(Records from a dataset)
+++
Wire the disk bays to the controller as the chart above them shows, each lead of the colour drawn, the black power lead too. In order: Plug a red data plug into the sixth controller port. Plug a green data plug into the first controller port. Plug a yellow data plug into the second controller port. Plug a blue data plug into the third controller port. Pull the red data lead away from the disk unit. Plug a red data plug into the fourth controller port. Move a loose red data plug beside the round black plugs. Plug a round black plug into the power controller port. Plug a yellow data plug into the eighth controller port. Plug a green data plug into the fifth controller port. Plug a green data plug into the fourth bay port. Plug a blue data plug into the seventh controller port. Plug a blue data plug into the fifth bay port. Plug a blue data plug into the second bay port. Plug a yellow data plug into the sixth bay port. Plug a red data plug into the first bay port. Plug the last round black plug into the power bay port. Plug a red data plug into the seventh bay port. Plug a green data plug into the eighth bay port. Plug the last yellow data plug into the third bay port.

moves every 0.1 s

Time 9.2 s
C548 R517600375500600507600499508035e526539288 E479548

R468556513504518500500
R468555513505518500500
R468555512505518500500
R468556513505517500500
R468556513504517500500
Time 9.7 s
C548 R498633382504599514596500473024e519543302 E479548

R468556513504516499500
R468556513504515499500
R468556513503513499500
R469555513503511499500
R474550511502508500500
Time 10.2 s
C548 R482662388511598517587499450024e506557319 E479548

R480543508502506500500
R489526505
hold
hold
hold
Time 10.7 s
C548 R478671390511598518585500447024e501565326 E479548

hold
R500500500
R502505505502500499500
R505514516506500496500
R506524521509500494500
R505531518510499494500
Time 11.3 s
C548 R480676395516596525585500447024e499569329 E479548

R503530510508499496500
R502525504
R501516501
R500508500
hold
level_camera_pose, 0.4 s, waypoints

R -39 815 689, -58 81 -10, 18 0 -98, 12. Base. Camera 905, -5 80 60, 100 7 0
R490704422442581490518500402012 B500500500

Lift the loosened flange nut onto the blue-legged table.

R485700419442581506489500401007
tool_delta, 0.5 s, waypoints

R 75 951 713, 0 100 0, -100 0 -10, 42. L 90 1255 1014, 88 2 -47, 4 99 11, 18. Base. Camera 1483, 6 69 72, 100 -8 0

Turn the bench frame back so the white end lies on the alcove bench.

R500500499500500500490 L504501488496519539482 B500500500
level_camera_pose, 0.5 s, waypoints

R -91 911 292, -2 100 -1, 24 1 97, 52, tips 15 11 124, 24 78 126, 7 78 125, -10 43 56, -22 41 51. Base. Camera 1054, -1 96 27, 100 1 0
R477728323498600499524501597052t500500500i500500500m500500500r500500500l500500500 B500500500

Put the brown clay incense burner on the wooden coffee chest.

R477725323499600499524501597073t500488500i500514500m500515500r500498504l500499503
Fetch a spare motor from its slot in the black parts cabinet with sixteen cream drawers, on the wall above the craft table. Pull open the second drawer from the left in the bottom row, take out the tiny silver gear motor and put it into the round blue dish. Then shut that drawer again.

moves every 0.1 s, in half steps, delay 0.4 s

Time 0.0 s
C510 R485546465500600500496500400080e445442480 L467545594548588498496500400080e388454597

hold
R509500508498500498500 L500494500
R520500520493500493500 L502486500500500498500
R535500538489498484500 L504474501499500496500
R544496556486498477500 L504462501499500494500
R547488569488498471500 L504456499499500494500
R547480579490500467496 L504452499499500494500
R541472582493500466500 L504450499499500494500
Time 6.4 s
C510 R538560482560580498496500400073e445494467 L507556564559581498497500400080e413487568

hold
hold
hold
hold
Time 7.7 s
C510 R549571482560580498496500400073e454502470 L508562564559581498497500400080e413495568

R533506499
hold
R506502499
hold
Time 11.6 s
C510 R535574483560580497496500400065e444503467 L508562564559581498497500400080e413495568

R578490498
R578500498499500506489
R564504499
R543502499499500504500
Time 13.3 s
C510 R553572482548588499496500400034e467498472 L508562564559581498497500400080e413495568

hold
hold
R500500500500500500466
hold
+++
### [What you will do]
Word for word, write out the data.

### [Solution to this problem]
Wire the disk bays to the controller as the chart above them shows, each lead of the colour drawn, the black power lead too. In order: Plug a red data plug into the sixth controller port. Plug a green data plug into the first controller port. Plug a yellow data plug into the second controller port. Plug a blue data plug into the third controller port. Pull the red data lead away from the disk unit. Plug a red data plug into the fourth controller port. Move a loose red data plug beside the round black plugs. Plug a round black plug into the power controller port. Plug a yellow data plug into the eighth controller port. Plug a green data plug into the fifth controller port. Plug a green data plug into the fourth bay port. Plug a blue data plug into the seventh controller port. Plug a blue data plug into the fifth bay port. Plug a blue data plug into the second bay port. Plug a yellow data plug into the sixth bay port. Plug a red data plug into the first bay port. Plug the last round black plug into the power bay port. Plug a red data plug into the seventh bay port. Plug a green data plug into the eighth bay port. Plug the last yellow data plug into the third bay port.

moves every 0.1 s

Time 9.2 s
C548 R517600375500600507600499508035e526539288 E479548

R468556513504518500500
R468555513505518500500
R468555512505518500500
R468556513505517500500
R468556513504517500500
Time 9.7 s
C548 R498633382504599514596500473024e519543302 E479548

R468556513504516499500
R468556513504515499500
R468556513503513499500
R469555513503511499500
R474550511502508500500
Time 10.2 s
C548 R482662388511598517587499450024e506557319 E479548

R480543508502506500500
R489526505
hold
hold
hold
Time 10.7 s
C548 R478671390511598518585500447024e501565326 E479548

hold
R500500500
R502505505502500499500
R505514516506500496500
R506524521509500494500
R505531518510499494500
Time 11.3 s
C548 R480676395516596525585500447024e499569329 E479548

R503530510508499496500
R502525504
R501516501
R500508500
hold
level_camera_pose, 0.4 s, waypoints

R -39 815 689, -58 81 -10, 18 0 -98, 12. Base. Camera 905, -5 80 60, 100 7 0
R490704422442581490518500402012 B500500500

Lift the loosened flange nut onto the blue-legged table.

R485700419442581506489500401007
tool_delta, 0.5 s, waypoints

R 75 951 713, 0 100 0, -100 0 -10, 42. L 90 1255 1014, 88 2 -47, 4 99 11, 18. Base. Camera 1483, 6 69 72, 100 -8 0

Turn the bench frame back so the white end lies on the alcove bench.

R500500499500500500490 L504501488496519539482 B500500500
level_camera_pose, 0.5 s, waypoints

R -91 911 292, -2 100 -1, 24 1 97, 52, tips 15 11 124, 24 78 126, 7 78 125, -10 43 56, -22 41 51. Base. Camera 1054, -1 96 27, 100 1 0
R477728323498600499524501597052t500500500i500500500m500500500r500500500l500500500 B500500500

Put the brown clay incense burner on the wooden coffee chest.

R477725323499600499524501597073t500488500i500514500m500515500r500498504l500499503
Fetch a spare motor from its slot in the black parts cabinet with sixteen cream drawers, on the wall above the craft table. Pull open the second drawer from the left in the bottom row, take out the tiny silver gear motor and put it into the round blue dish. Then shut that drawer again.

moves every 0.1 s, in half steps, delay 0.4 s

Time 0.0 s
C510 R485546465500600500496500400080e445442480 L467545594548588498496500400080e388454597

hold
R509500508498500498500 L500494500
R520500520493500493500 L502486500500500498500
R535500538489498484500 L504474501499500496500
R544496556486498477500 L504462501499500494500
R547488569488498471500 L504456499499500494500
R547480579490500467496 L504452499499500494500
R541472582493500466500 L504450499499500494500
Time 6.4 s
C510 R538560482560580498496500400073e445494467 L507556564559581498497500400080e413487568

hold
hold
hold
hold
Time 7.7 s
C510 R549571482560580498496500400073e454502470 L508562564559581498497500400080e413495568

R533506499
hold
R506502499
hold
Time 11.6 s
C510 R535574483560580497496500400065e444503467 L508562564559581498497500400080e413495568

R578490498
R578500498499500506489
R564504499
R543502499499500504500
Time 13.3 s
C510 R553572482548588499496500400034e467498472 L508562564559581498497500400080e413495568

hold
hold
R500500500500500500466
hold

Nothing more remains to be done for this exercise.